At last they were released. A small Virtual marker materialized before them and floated off. It led them to a roofless office, deep in the heart of the dome, with a long conference table and a nano-food niche. With a sigh, Nilis ordered hot tea.

“And now we wait,” he said to the ensigns. “We’re on time, but Gramm won’t be. It’s all part of the game of power, you know…”

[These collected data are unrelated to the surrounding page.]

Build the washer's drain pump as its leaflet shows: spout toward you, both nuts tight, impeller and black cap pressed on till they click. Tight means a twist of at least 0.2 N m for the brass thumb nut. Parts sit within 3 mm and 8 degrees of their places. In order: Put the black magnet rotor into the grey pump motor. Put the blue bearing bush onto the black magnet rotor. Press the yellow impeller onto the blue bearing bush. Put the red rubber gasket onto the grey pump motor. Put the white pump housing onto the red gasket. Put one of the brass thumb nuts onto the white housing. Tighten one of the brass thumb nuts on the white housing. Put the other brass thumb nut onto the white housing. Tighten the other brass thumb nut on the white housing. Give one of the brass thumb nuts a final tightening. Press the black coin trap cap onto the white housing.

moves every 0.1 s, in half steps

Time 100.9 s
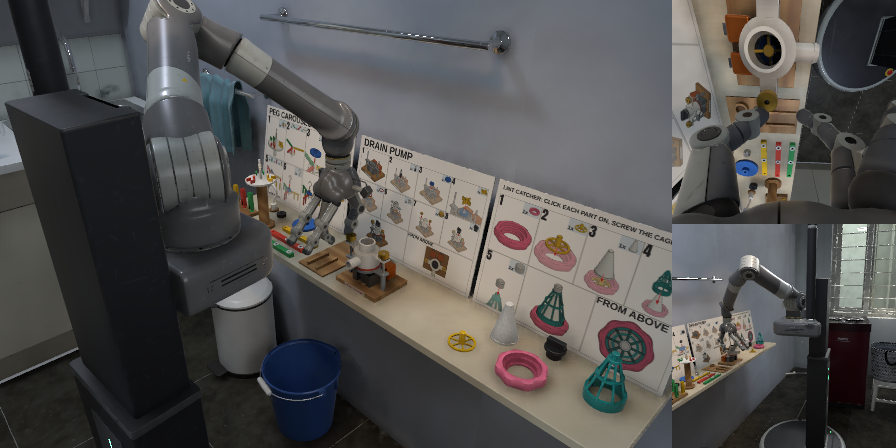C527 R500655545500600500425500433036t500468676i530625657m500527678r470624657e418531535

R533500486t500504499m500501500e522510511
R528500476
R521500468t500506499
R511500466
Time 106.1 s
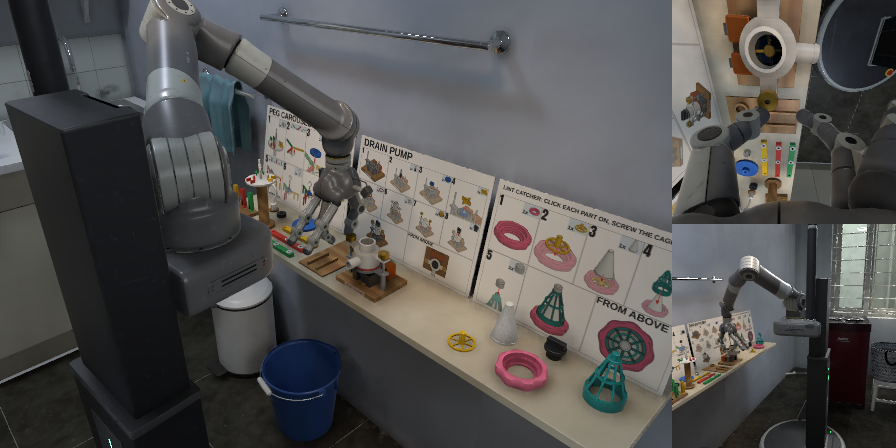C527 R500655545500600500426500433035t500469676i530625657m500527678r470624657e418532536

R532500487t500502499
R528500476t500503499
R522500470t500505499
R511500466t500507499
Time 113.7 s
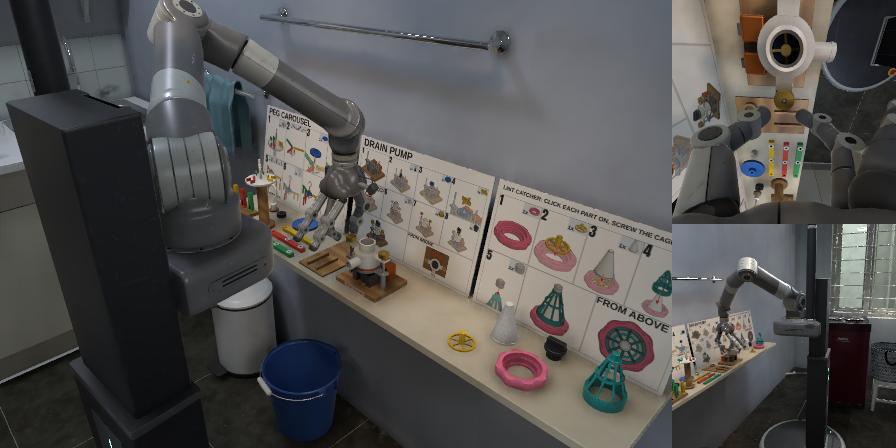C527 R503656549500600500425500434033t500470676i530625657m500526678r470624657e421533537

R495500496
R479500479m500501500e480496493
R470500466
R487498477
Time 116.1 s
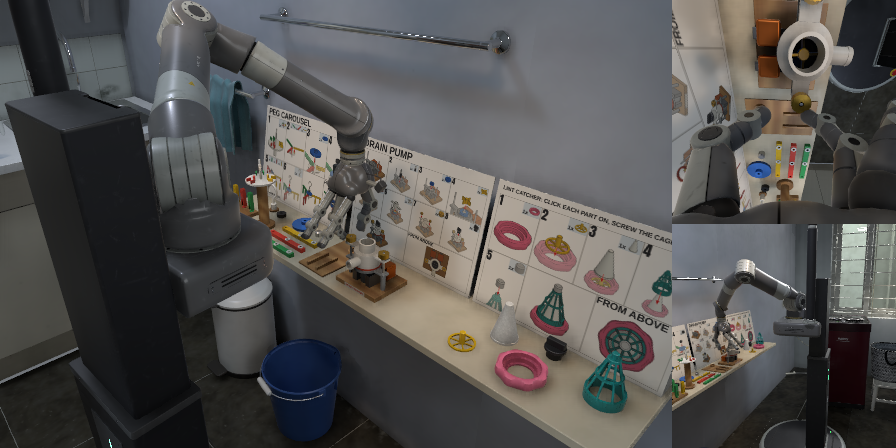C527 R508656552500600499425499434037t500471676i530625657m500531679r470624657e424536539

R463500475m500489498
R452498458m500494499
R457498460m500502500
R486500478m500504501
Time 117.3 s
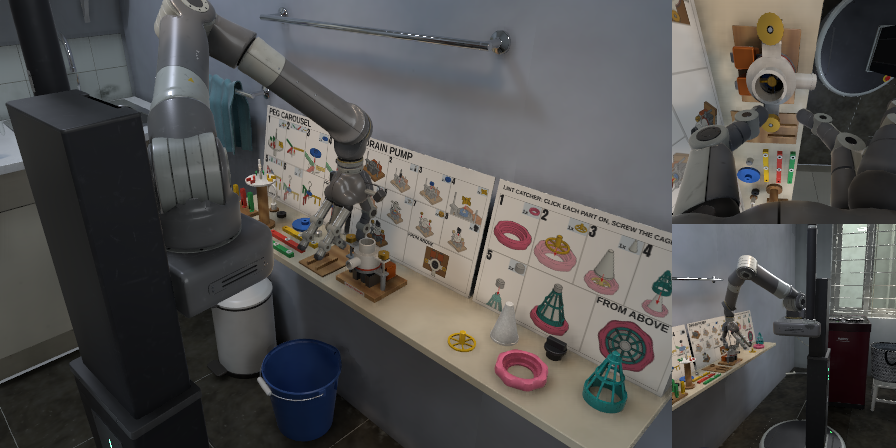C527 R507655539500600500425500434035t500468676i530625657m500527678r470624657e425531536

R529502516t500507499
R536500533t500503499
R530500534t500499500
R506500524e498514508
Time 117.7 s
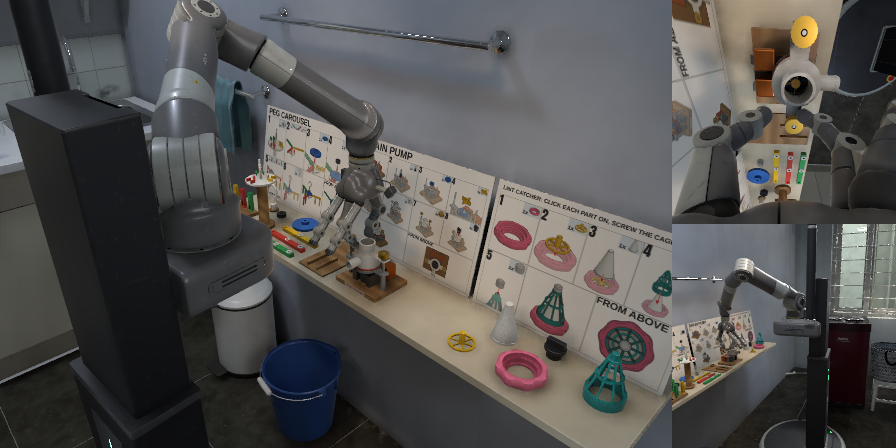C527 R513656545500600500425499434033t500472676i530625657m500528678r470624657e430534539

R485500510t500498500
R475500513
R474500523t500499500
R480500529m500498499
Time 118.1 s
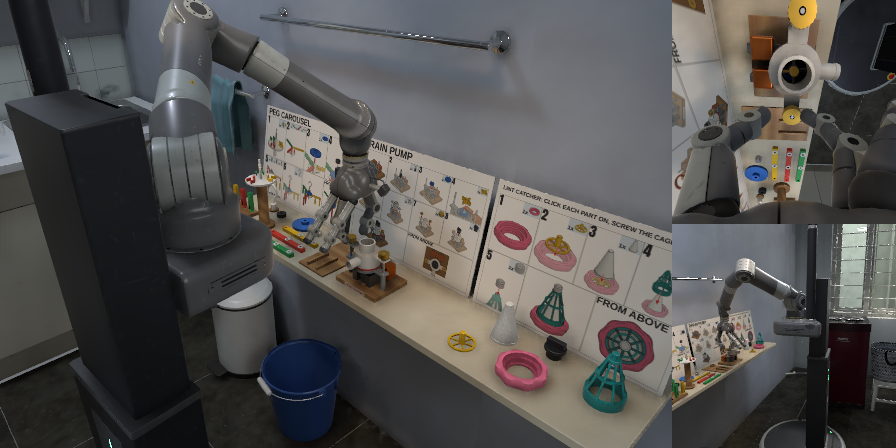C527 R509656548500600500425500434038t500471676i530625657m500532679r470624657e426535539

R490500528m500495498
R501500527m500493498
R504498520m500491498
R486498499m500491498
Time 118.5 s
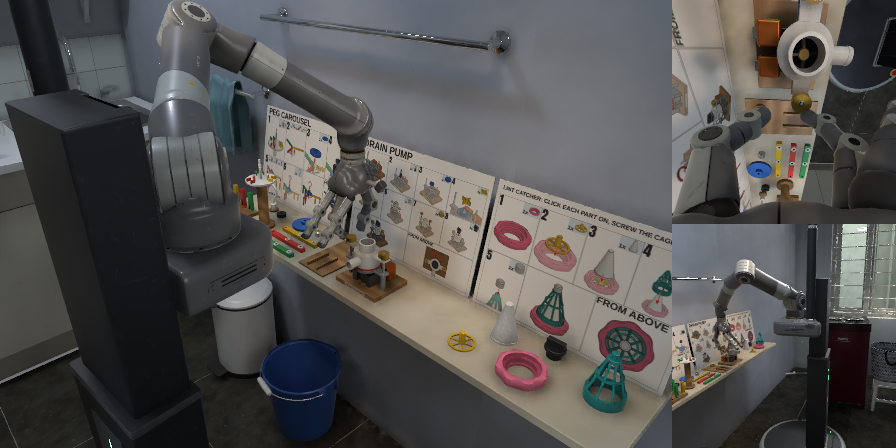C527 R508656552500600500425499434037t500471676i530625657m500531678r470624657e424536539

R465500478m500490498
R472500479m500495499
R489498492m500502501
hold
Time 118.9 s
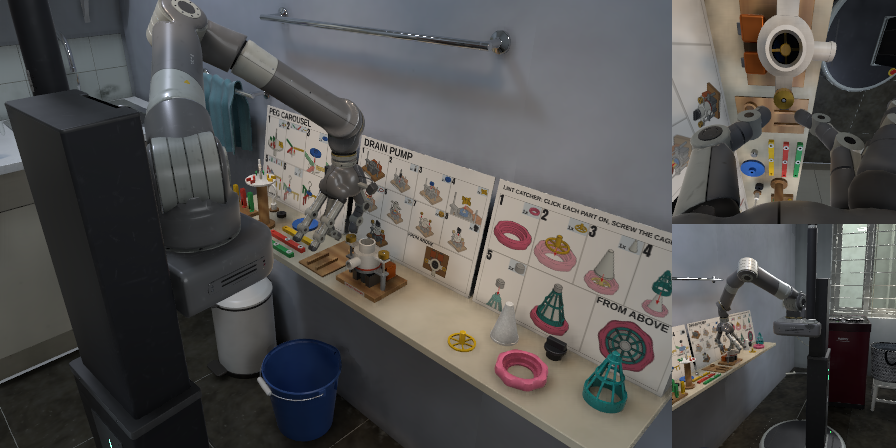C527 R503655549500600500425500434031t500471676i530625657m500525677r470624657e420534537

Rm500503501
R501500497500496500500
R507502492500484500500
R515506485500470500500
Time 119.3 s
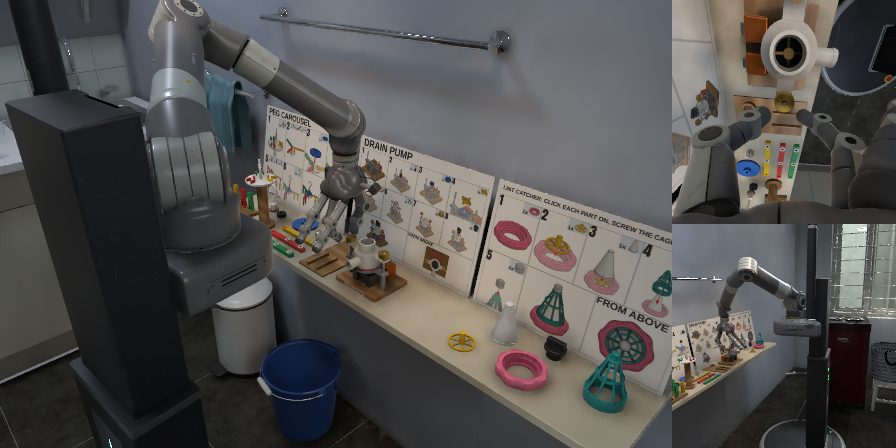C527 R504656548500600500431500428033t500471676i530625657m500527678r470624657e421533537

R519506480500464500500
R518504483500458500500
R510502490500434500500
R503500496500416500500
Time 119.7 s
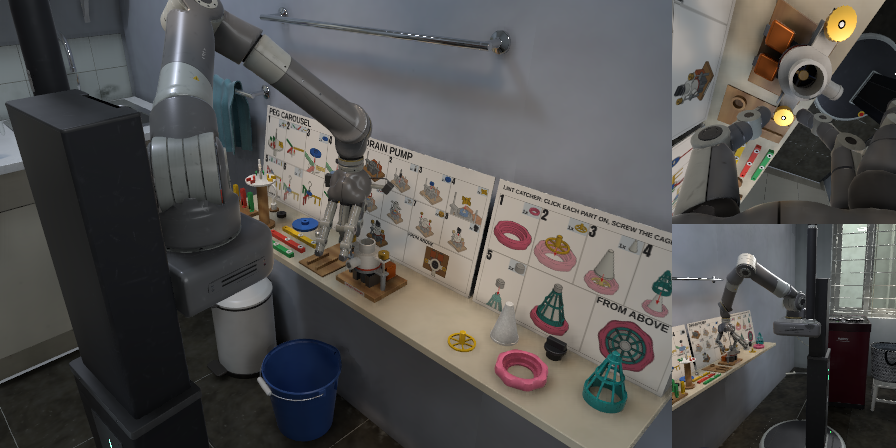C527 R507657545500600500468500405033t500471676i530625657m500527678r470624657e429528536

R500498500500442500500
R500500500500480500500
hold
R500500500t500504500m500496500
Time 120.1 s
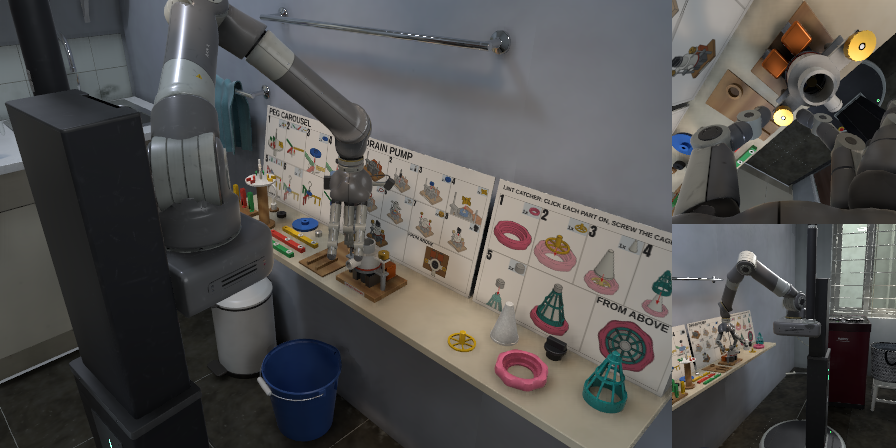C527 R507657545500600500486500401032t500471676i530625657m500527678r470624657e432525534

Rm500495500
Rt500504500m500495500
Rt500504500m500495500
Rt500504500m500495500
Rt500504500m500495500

This dome belonged to Gramm’s Ministry of Economic Warfare, he told them. Aside from its specifically military arms, like the Navy and the Green Army and the Guardians, mankind’s police force, and agencies with cultural goals such as the Commission for Historical Truth and the Ministry of Public Enlightenment, the three greatest Ministries at the heart of the Interim Coalition of Governance were the Ministry of Economic Warfare, the Ministry of Supply, and the Ministry of Production.

Nilis chattered on, “Even though they all report in to a single Grand Conclave member — Philia Doon, the Plenipotentiary for Total War — to get anything done you have to deal with all three. Even Minister Gramm can’t deliver anything by himself. But Economic Warfare’s aim is to ensure the dedication of all mankind’s resources to the great goal. To some extent it acts as an intermediary between the other two. And that gives Gramm some leverage. He can be a difficult man, but I couldn’t ask for a more useful ally… Ah, Minister!”

Minister Gramm came bustling into the room. Even by the standards of Earth, Pirius thought, he was stupendously fat; his great belly pushed out his gray cloak so that it hung over his legs, and his fingers, clasped before his stomach, were tubes of pasty flesh. His scalp was shaven and his cheeks heavy, so that his head was like a round moon.

He brought two people with him, both women. The first he briskly introduced as Pila, a senior advisor, whom Nilis had evidently met before. Golden-haired, she was slim, beautiful, expensively dressed, and oddly detached, as if all this was somehow beneath her. She showed no interest in the ensigns.